Hollywood yıldızına benzemesi gibi bir kusuru bir yana Davide dört dörtlük bir insan. Dört dörtlük bir aşçı. Hem mükemmelliyetçi hem de sıcakkanlı, cömert ve olağanüstü kabiliyetli.
Cömertliği her şeye, her yere yansıyor. Şarap listesinde Piemonte bölgesinin en iyi Barolo ve Barbaresco şarapları perakende fiyatına. Oturur oturmaz ikram edilen Ca’Del Bosco, Francia Corta köpüklü şarap, müessesenin hediyesi. Yemeğe başlamadan önce önünüze gelen tadım hoşlukları öyle çorba morba değil gerçekten özel ve pahalı lezzetler (çiğ tuna balığı karnı ya da toro gibi). Yemek sonrası kahveniz ile birlikte sunulan küçük pasta ve mignardise’ler çok kaliteli ve yine müessesenin ikramı. Tatlı öncesi gelen küçük tatlı da müesseseden. Keza, hesap gelince şaşkınlıkla gördüğünüz gibi ne kahve ne de kahve sonrası içtiğiniz grappa fiyatlandırılmış. Kuver için de para alınmamış. Hesap da Türkiye’deki lüks İtalyan lokantalarından ucuz.
Tek lokmada yutmak gerek, insanın damağında patlıyor
Bütün bunlar hiç tanımadıkları bir insana yaptıkları jestler.
Bu jestlerin hiçbiri olmasa bile yemekler o kadar muhteşem ki Türkiye’deki en iyi İtalyan lokantası ile arada açık kalite farkı var. Juventus’un oynadığı futbol ile bizim ortalama bir ikinci lig takımı arasındaki kadar büyük bu fark.
Burada iki kez yediğim için listedeki yedi pasta yani hamur işinin hepsini deneme şansım oldu. Hepsi inanılmaz. İçinde kaz ciğeri olan kestane kremalı tortelli, el kesimi “tajarin”, satır kıymasından Piemonte bölgesinin özel ravyolisi “agnolotti”, truflu risotto... Hepsi muhteşem.
İlginç bir teknik uyguluyor Davide ravyoli ve tortelli yemeklerinde. Hamur çok çok ince açılıyor ve içi daha çok likid gibi. Tek lokmada yutmak lazım. Damakta “patlıyor”.
Başlangıç olarak eğer trüf mevsiminde oradaysanız mutlaka “carne cruda” ve “uova in tazzo” denemeniz lazım. Birincisi dünyanın en lezzetli dana cinsi olan Piemontese danasının bonfilesi. Satırla doğranıp, çiğ yeniyor. Üstünde sadece zeytinyağı ve bol trüf. İkincisi ise sahanda yumurta ve krema ile karıştırılıp eritilmiş parmesan. Trüf ile muhteşem uyum sağlıyor. Akıllara durgunluk veren bir lezzet dersem abartmıyorum inanın ki.

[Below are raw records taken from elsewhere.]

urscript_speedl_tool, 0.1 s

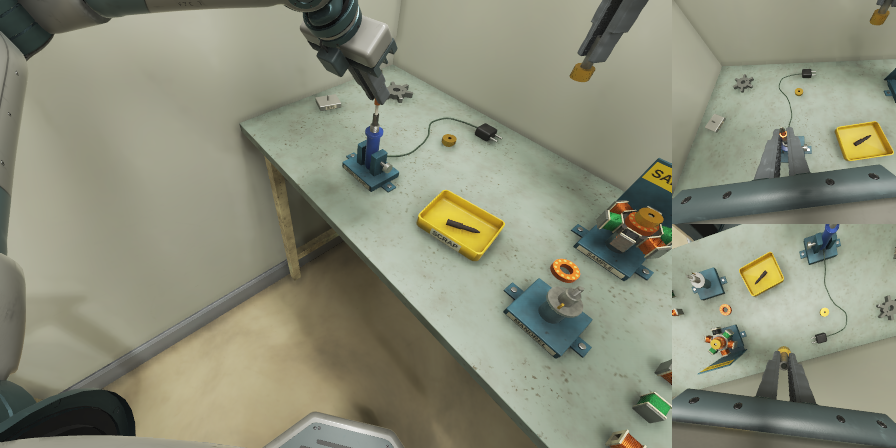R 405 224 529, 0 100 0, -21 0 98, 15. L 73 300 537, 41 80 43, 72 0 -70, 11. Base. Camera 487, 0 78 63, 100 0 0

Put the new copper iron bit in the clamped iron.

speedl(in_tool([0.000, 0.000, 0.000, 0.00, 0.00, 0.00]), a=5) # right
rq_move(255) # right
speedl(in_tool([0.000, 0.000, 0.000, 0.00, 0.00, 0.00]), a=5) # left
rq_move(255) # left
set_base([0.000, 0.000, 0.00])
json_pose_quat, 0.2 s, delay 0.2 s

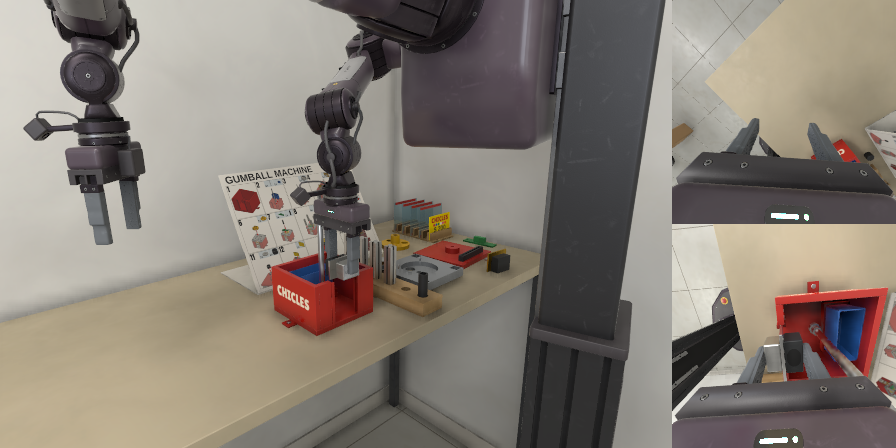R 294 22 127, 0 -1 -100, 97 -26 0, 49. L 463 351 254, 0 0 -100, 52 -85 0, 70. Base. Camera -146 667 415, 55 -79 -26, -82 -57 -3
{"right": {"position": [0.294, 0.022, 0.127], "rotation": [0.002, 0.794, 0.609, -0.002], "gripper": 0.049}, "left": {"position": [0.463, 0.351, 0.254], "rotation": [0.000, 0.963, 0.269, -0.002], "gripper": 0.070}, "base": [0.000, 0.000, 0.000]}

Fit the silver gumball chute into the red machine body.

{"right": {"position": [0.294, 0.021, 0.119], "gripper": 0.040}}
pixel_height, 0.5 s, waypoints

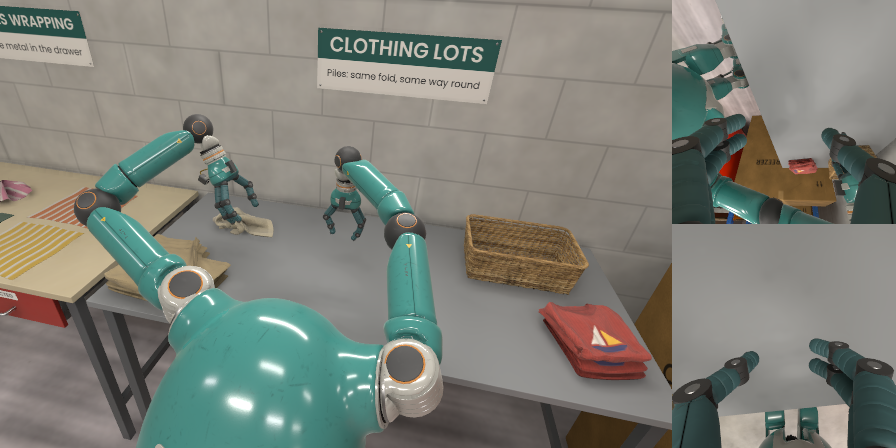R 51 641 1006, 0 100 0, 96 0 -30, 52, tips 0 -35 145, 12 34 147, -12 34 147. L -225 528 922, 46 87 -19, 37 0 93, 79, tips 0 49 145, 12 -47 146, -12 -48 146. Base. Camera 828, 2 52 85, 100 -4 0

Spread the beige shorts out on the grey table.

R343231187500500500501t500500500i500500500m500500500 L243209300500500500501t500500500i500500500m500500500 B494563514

Malzemeyi beğendim diyene hemen hediye ediyor
Ana yemekler de müthiş. İçinde meşhur Piemontese danasının altı ayrı kesimi olan ve altı değişik şekilde pişmiş (işkembe ve paça da var) yemek bence dünya şaheseri. Keza “piccione” ya da güvercin de müthiş.
Bir tek sorun var.
Davide’ye kullanılan bir malzemeyi çok beğendiğinizi söylemek. Ben bu hatayı işledim ve “Çiğ ete döktüğün zeytinyağı enfesti” dedim.
Meğer Sicilya’dan özel gelmiş ve iki hafta önce sıkılmış. Hemen gitti koca bir kavanoza koyup bana ikram etti.
Şimdi kara kara bu zeytinyağını bavulumda nasıl taşıyacağımı düşünüyorum!